- Skids. Art by Salvador Larroca.

Publication information
- Publisher: Marvel Comics
- First appearance: X-Factor #7 (August 1986)
- Created by: Louise Simonson Jackson Guice

In-story information
- Alter ego: Sally Blevins
- Species: Human Mutant
- Team affiliations: Morlocks; The 198; Acolytes; New Mutants; Mutant Liberation Front; X-Terminators; X-Corporation; S.H.I.E.L.D.;
- Abilities: Force field generation

= Skids (character) =

Skids (Sally Blevins) is a mutant character appearing in American comic books published by Marvel Comics. Created by Louise Simonson and Jackson Guice, the character debuted in X-Factor #7 (May 1986). Skids has a personal frictionless forcefield which she can project onto herself and other objects.
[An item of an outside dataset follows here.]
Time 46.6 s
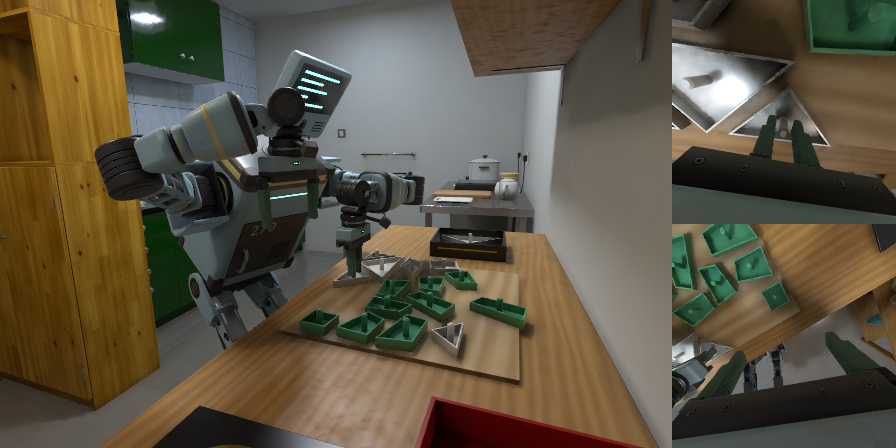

Skids was initially a ward of X-Factor, progressing to the X-Terminators and New Mutants. She would then join the villainous groups, Mutant Liberation Front and Acolytes, before defecting back to heroics with X-Corporation and S.H.I.E.L.D.

==Publication history==

Created by writer Louise Simonson and artist Jackson Guice, Skids first appeared in X-Factor #7 (August 1986), first as one of the sewer-dwelling Morlocks and then as a young ward of X-Factor. She remained as a supporting character through X-Factor #33, but during the events of Inferno, she formed the X-Terminators along with peers Boom-Boom, Rusty Collins, and Rictor, as well as younger mutant children Artie Maddicks, Leech, and Wiz Kid, in X-Terminators #1-4 (1988). After Inferno, Skids (along with the older three X-Terminators) joined the remaining members of the New Mutants in The New Mutants #76, but leaves the title as a regular after joining the Mutant Liberation Front with Rusty in New Mutants #87 (1990). Skids would then leave regular publication but appear semi-regularly as an antagonist to the X-Men and X-Force, originally with the MLF in X-Men (vol. 2) #13-15 (1992) and X-Force #24 (1993), but later with the Acolytes: X-Men (vol. 2) #25 (1993), Cable #10-11 (1994); The Uncanny X-Men #315 (1994), and X-Men (vol. 2) #42-44 (1995). Subsequently, Skids left the Acolytes and appeared infrequently in publication, only in isolated stories: as a college student trying to rebuild her life in X-Force #78-80, 85 (1998–99), as a member of the X-Corporation in X-Treme X-Men #42-46 (2004), as one of The 198 in X-Men (vol. 2) #183-184 (2006), as a S.H.I.E.L.D. agent infiltrating the Morlocks in The Uncanny X-Men #487-491 (2007). Skids later appears with S.H.I.E.L.D. in Tales of Suspense #101-104 (2018).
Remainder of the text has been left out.